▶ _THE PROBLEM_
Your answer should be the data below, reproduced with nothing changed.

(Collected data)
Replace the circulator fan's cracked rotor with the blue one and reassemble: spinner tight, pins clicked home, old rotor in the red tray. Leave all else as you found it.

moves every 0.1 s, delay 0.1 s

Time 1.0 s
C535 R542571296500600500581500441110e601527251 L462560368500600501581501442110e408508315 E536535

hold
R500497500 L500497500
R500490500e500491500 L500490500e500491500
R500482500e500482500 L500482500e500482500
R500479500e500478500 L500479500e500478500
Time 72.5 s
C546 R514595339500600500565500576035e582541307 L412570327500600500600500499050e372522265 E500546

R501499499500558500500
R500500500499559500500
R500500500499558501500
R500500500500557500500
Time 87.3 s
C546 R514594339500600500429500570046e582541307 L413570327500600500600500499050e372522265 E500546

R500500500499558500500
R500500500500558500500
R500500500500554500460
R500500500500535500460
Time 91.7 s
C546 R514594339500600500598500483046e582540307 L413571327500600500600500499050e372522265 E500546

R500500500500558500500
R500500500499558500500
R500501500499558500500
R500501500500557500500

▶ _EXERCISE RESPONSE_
Replace the circulator fan's cracked rotor with the blue one and reassemble: spinner tight, pins clicked home, old rotor in the red tray. Leave all else as you found it.

moves every 0.1 s, delay 0.1 s

Time 1.0 s
C535 R542571296500600500581500441110e601527251 L462560368500600501581501442110e408508315 E536535

hold
R500497500 L500497500
R500490500e500491500 L500490500e500491500
R500482500e500482500 L500482500e500482500
R500479500e500478500 L500479500e500478500
Time 72.5 s
C546 R514595339500600500565500576035e582541307 L412570327500600500600500499050e372522265 E500546

R501499499500558500500
R500500500499559500500
R500500500499558501500
R500500500500557500500
Time 87.3 s
C546 R514594339500600500429500570046e582541307 L413570327500600500600500499050e372522265 E500546

R500500500499558500500
R500500500500558500500
R500500500500554500460
R500500500500535500460
Time 91.7 s
C546 R514594339500600500598500483046e582540307 L413571327500600500600500499050e372522265 E500546

R500500500500558500500
R500500500499558500500
R500501500499558500500
R500501500500557500500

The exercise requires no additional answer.